Abstracts /Archives of Clinical Neuropsychology 15 (2000) 653-850
759
Validity of facial affect processing tasks in schizophrenia Forrest TJ Allen DN, van Kammen DE! Individuals with schizophrenia exhibit impairments in their ability to recognize and label facial emotions. Facial affect processing deficits may account for interpersonal deficits commonly observed in schizophrenia. A number of testing paradigms have been used to evaluate facial affect in schizophrenia. The present study was designed to examine the validity of one such test (see Feinberg, et al., 1986). We examined 34 male inpatients with SCID diagnoses of schizophrenia. Facial-affect recognition was evaluated using photographs of human faces developed by Ekman and Friesen. The test paradigm included 4 conditions: 1) inverted-face, identitymatching test (inverted to serve as a basic visuospatial skill or non-facial control task) in which subjects identify pairs of faces as same or different; 2) standard facial (upright) identity-matching task; 3) affect matching task, in which subjects are shown pairs of faces and asked to indicate whether the pair shows the ‘same emotion’ or ‘different emotion’; and 4) affect-labeling test, in which subjects are asked to choose from among 7 emotions to describe the affect of individually presented faces. The construct validity of these 4 individual facial affect conditions was evaluated via correlations with standard measures of neuropsychological function, psychiatric symptoms and premorbid adjustment. Neuropsychological tests assessed attention/concentration, frontal-executive functions, and memory. Positive, negative and affective symptoms were assessed using the Scale for the Assessment of Negative Symptoms (SANS) and the Brief Psychiatric Rating Scale (BPRS). Premorbid adjustment was assessed using the Premorbid Adjustment Scale (PAS). Results of the correlational analyses revealed numerous significant (p < 0.05) correlations between the 4 facial affect tasks and the neuropsychological, symptom, and premorbid adjustment variables. The pattern of correlations suggested that the facial affect tasks assessed different underlying constructs. These results provide support for the convergent and divergent validity of the facial affect tasks, and are discussed in light of current literature regarding facial affect processing in schizophrenia.
Neuropsychological functioning in MFU-derived subgroups of schizophrenia Cicerello AR, Cullurn CM, Kingsbury S, Nair TR, Garver DL. This study examined neuropsychological functioning in 2 MRI-derived subgroups of patients with familial schizophrenia. Patients who showed progressive ventricular enlargement observed across serial MRI scans (n= 6) were compared with patients whose ventricular size remained static over time (n = 10). The groups were administered a battery of neurocognitive tests and compared with respect to patterns of performance. Results indicated that there were no differences in age, race, level of psychotic symptomatology, DSM-IV subtype, age of illness onset, or duration of illness, although the ‘expanding’ group had approximately 2 more years of schooling than the ‘static’ group.

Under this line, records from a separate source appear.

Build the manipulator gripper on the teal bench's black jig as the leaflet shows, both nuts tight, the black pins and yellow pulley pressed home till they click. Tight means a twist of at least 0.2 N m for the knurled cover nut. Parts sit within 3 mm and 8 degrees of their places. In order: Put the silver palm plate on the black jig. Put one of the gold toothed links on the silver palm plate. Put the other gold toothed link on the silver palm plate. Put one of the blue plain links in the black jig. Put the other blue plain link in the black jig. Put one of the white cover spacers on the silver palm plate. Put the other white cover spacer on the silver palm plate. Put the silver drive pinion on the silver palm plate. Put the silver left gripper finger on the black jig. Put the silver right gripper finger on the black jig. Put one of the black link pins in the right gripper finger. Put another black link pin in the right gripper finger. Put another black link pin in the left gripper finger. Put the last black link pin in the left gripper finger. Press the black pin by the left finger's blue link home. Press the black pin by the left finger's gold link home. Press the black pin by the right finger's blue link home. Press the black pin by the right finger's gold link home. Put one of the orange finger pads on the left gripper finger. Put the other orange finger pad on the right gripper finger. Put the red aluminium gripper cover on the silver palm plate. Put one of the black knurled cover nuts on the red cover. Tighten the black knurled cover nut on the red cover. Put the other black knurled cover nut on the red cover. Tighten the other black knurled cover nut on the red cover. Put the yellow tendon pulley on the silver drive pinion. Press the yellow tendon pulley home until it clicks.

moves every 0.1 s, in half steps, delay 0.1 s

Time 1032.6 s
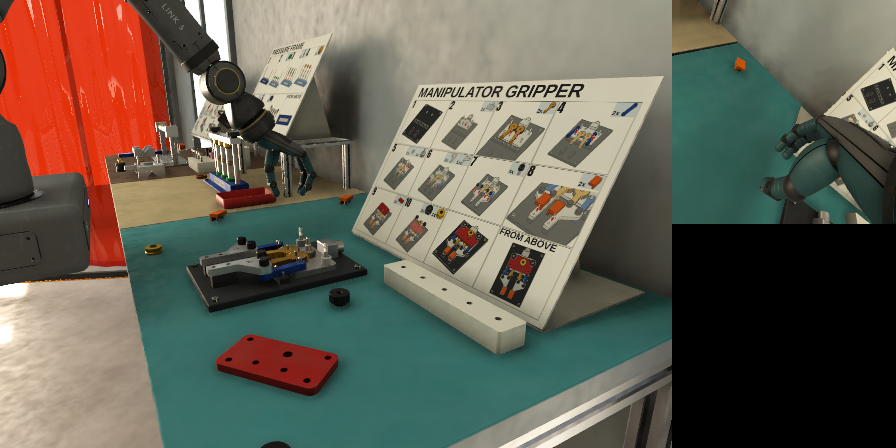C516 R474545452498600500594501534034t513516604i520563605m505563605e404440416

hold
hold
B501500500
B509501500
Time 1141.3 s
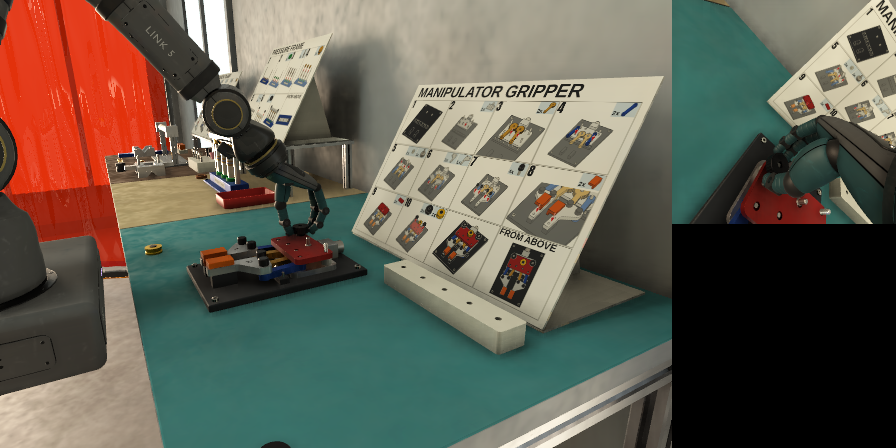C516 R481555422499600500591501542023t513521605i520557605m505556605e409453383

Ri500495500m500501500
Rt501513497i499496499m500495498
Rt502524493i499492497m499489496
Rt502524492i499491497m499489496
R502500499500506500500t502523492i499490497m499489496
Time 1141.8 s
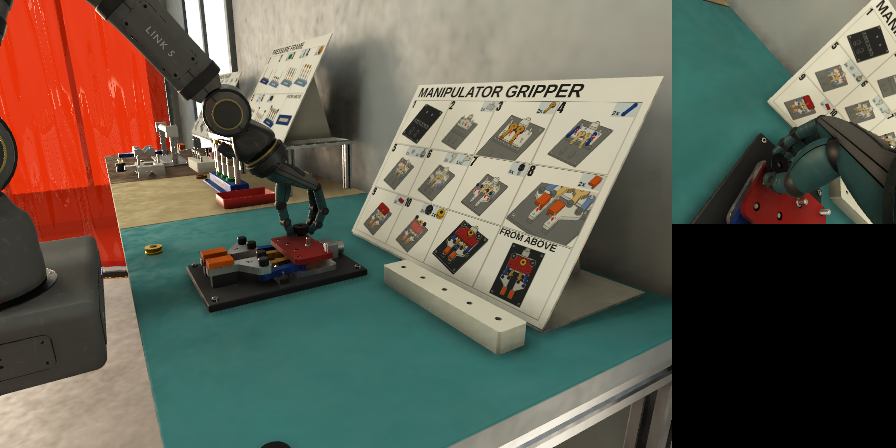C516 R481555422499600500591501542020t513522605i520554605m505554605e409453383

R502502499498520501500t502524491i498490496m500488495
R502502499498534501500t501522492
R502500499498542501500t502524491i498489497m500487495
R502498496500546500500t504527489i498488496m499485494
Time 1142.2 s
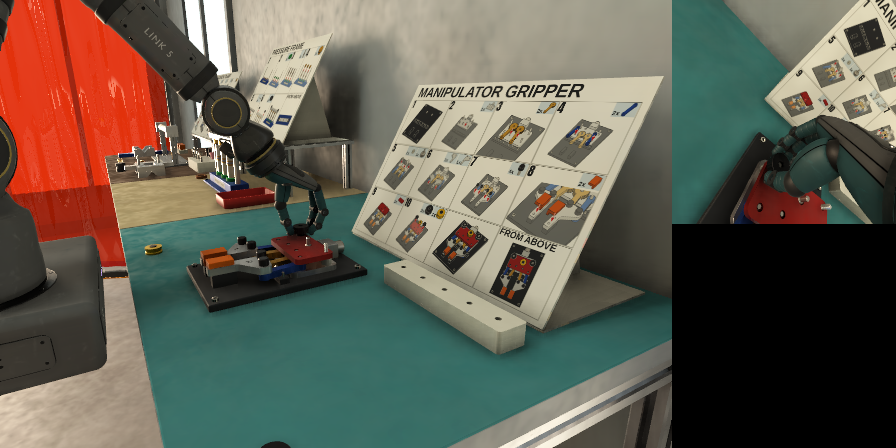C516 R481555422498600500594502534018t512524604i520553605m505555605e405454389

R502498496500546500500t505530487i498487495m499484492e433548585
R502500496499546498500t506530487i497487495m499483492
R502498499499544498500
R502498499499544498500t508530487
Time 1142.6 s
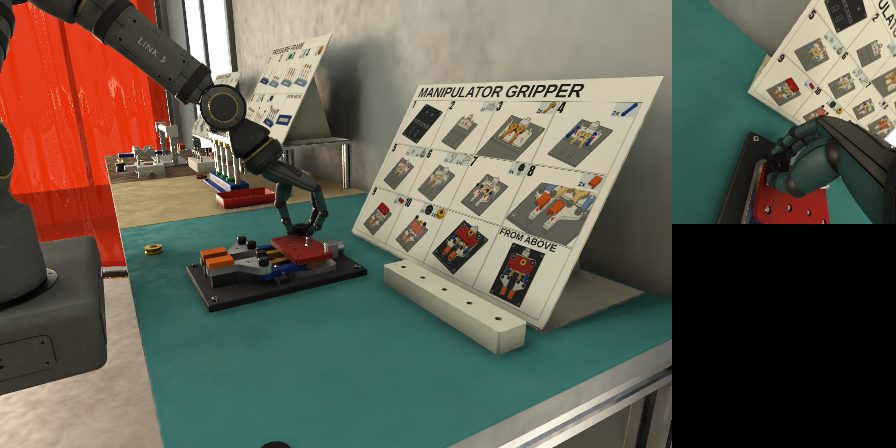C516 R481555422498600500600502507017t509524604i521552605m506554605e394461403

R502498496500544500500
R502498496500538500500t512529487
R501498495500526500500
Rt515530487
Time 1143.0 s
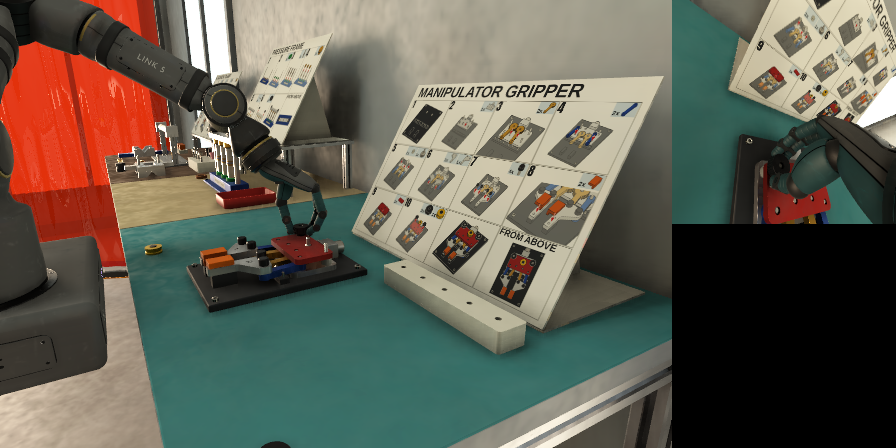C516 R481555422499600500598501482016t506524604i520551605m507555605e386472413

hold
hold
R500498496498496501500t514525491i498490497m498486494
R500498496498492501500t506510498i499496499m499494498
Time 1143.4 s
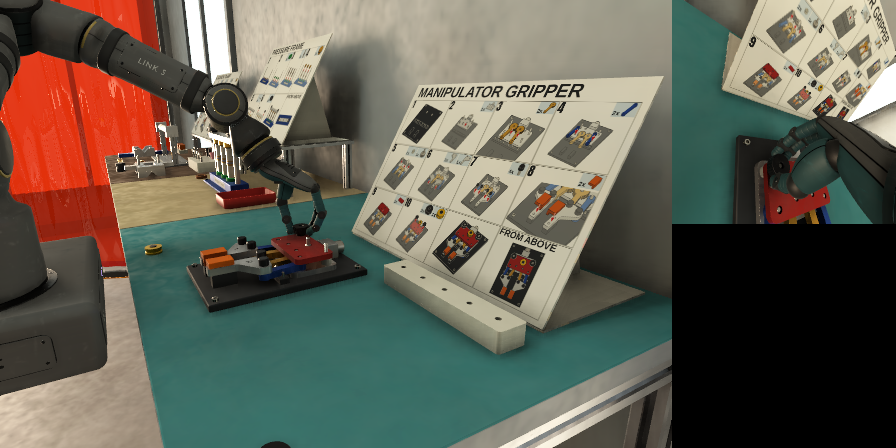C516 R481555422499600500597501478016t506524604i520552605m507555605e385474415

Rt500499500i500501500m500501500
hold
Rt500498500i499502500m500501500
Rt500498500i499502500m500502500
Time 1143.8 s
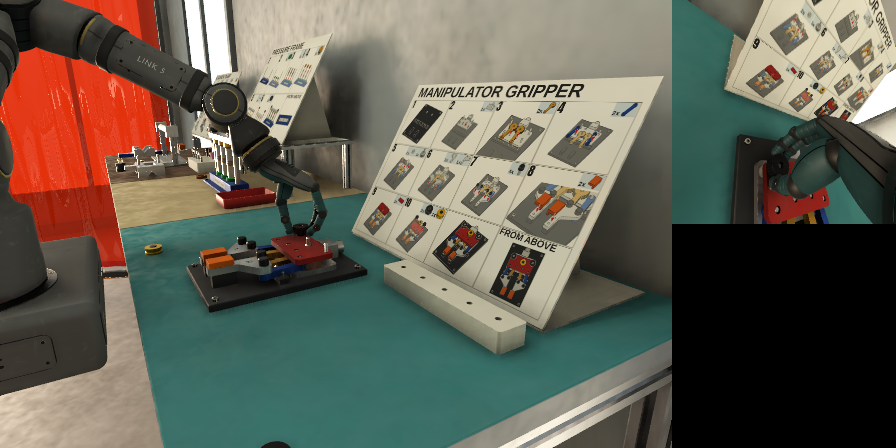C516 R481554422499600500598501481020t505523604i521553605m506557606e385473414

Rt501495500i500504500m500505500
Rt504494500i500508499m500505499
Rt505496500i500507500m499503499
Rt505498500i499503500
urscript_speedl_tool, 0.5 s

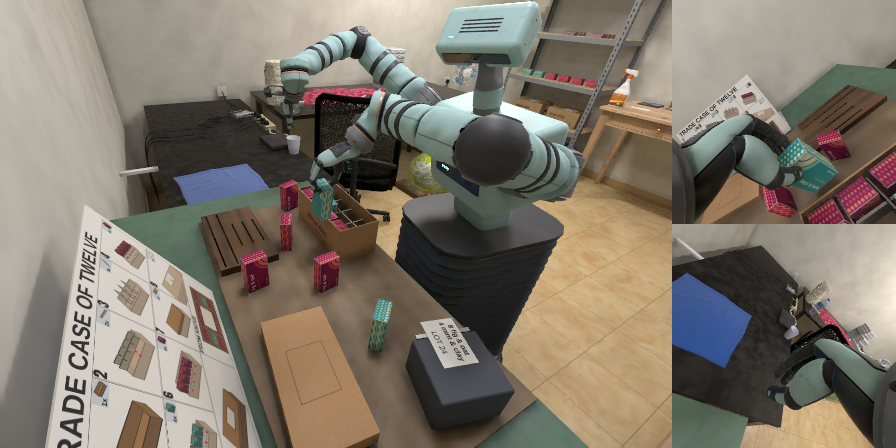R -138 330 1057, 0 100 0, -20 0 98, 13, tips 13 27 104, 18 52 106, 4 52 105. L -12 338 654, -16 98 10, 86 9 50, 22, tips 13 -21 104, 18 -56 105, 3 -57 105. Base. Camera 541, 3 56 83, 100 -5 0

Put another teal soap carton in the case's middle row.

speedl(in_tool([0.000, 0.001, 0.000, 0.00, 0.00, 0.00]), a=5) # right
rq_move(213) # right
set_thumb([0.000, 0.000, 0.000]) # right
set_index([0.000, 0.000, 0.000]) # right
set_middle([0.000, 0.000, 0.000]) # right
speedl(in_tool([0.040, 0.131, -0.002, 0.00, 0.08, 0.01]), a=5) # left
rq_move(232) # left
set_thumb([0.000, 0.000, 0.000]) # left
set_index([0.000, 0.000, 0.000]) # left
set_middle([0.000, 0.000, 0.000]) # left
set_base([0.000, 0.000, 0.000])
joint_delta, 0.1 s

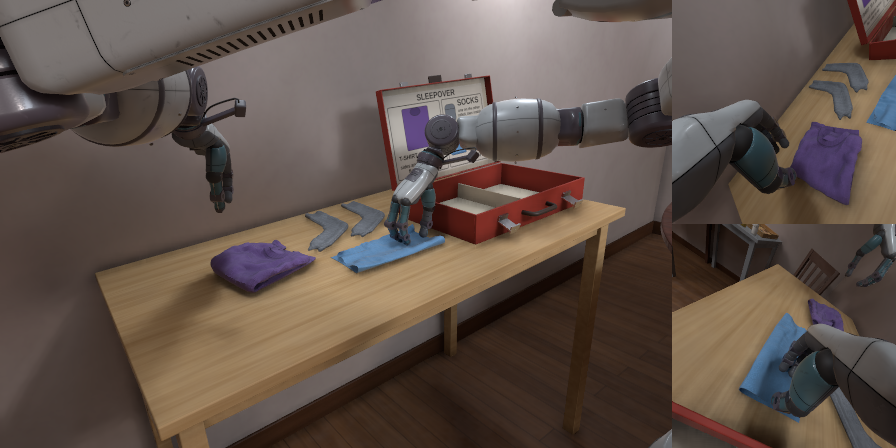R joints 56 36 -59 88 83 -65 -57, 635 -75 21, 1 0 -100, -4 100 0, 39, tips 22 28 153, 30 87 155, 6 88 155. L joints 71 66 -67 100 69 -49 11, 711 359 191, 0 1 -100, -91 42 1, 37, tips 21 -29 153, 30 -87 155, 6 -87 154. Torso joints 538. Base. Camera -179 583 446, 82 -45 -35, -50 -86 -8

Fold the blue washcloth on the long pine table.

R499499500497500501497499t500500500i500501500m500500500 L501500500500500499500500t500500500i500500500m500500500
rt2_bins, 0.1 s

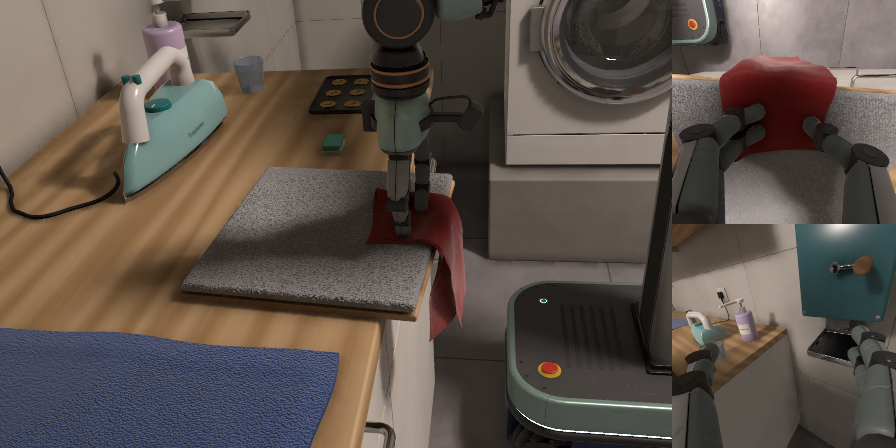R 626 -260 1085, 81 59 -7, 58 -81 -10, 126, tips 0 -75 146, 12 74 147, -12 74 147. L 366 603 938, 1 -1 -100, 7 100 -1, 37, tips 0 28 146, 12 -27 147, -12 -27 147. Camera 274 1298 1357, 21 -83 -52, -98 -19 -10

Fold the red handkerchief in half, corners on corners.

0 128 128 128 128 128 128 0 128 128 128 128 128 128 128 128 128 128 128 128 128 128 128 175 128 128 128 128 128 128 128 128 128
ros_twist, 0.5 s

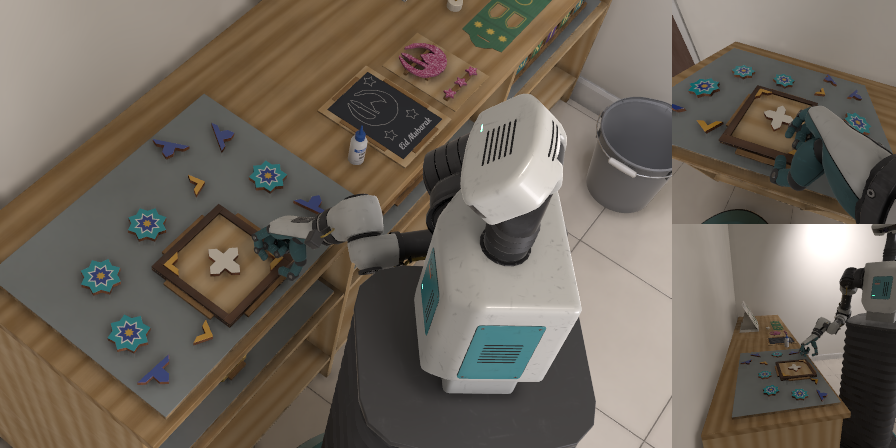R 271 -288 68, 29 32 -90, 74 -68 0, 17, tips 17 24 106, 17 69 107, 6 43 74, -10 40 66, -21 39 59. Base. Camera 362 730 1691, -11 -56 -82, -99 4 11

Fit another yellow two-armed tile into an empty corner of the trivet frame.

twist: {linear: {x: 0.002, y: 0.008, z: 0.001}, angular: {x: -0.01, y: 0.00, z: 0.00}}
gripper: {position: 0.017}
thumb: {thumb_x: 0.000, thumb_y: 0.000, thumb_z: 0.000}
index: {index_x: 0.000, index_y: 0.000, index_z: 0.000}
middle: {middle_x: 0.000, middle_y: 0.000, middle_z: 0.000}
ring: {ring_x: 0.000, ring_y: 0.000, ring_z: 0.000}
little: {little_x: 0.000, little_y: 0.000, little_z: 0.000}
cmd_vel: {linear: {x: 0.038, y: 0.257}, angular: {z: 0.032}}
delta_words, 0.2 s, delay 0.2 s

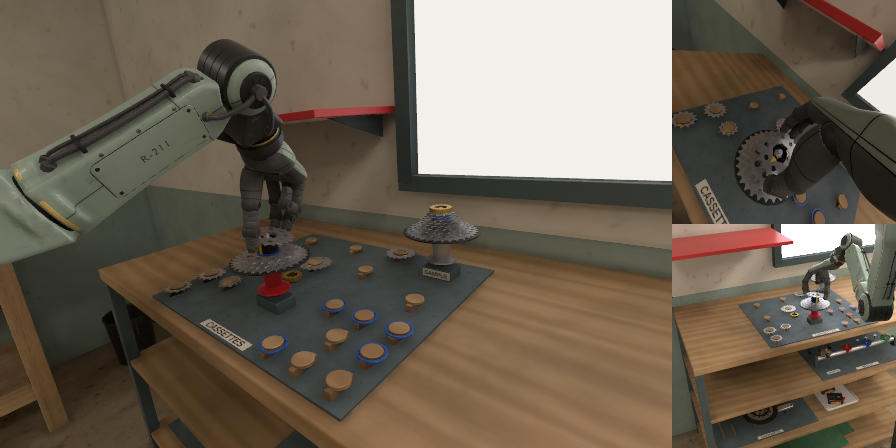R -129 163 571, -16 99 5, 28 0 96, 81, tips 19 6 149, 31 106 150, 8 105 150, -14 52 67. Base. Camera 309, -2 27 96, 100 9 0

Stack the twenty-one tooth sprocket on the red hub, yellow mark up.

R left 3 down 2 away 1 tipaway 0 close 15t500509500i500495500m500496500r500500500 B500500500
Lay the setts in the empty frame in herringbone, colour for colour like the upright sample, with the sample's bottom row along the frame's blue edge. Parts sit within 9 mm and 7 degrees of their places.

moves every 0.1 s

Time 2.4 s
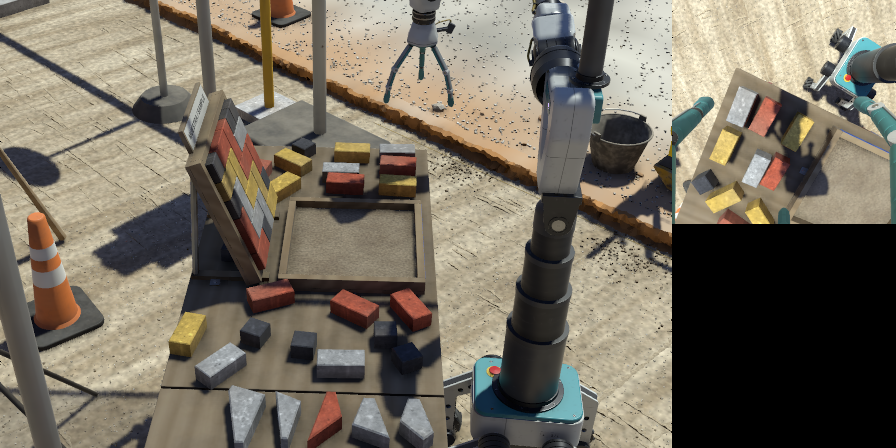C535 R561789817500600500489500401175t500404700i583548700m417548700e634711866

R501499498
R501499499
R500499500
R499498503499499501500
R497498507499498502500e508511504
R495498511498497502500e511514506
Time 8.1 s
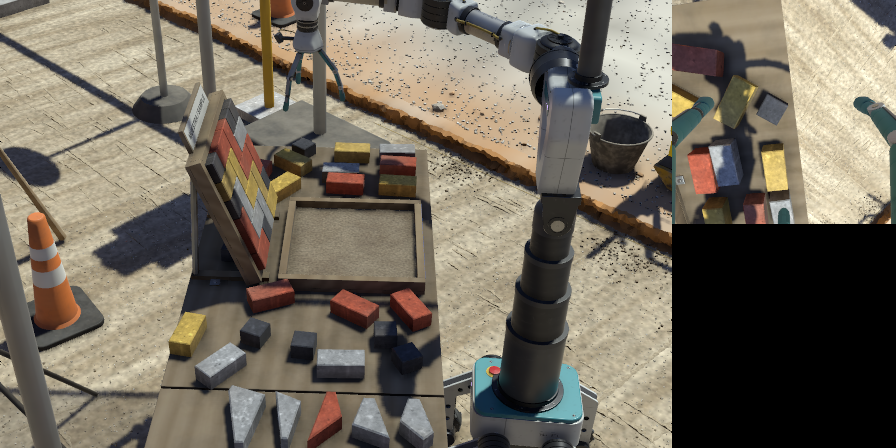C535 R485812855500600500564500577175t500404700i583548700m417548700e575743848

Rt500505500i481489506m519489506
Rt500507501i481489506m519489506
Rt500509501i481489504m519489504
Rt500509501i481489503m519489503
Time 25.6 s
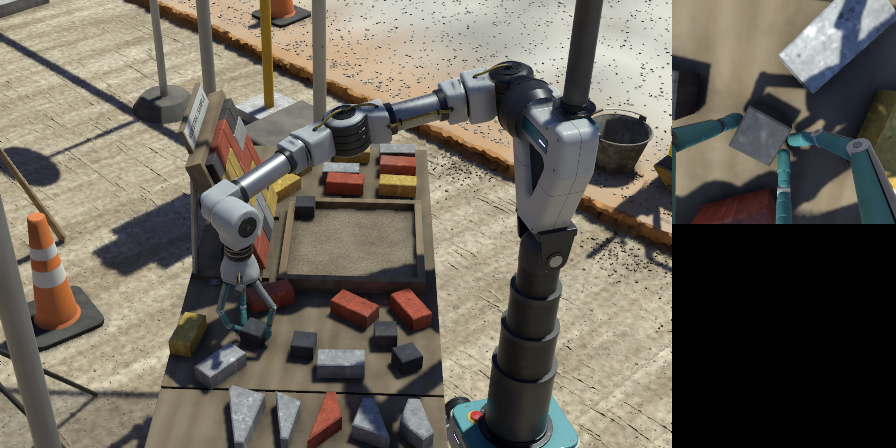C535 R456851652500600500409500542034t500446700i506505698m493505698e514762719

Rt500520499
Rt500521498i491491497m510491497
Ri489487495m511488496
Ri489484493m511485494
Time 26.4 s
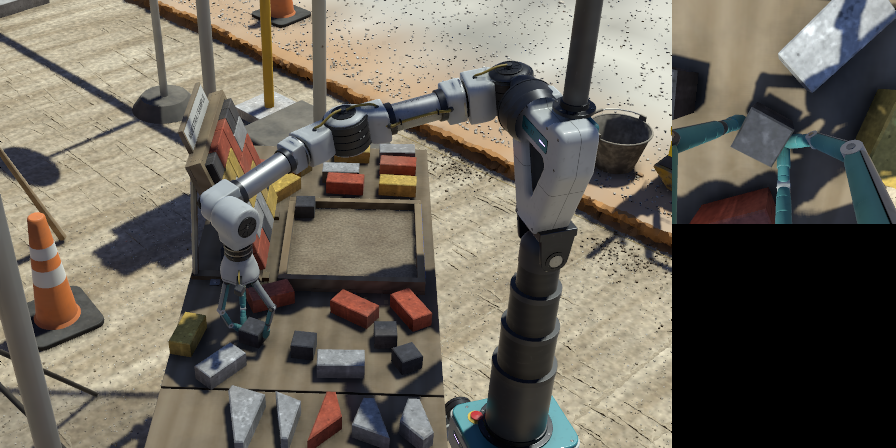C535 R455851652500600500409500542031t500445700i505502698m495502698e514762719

The primary differences in mean neurocognitive performances were in the areas of attention and nonverbal memory, which were significantly worse in the static group relative to the expanding group. In fact, results of a discriminant function analysis revealed that the attention factor alone correctly classified 81.25% of subjects. Despite the lack of distinctively different patterns of neurocognitive performance, the static group had more areas of impairment and showed a larger percentage of patients who fell in the impaired range on a majority of measures. The results of this study provide evidence of clinically meaningful differences between these 2 MRI-derived subgroups of schizophrenia and further underscore the heterogeneity of the illness.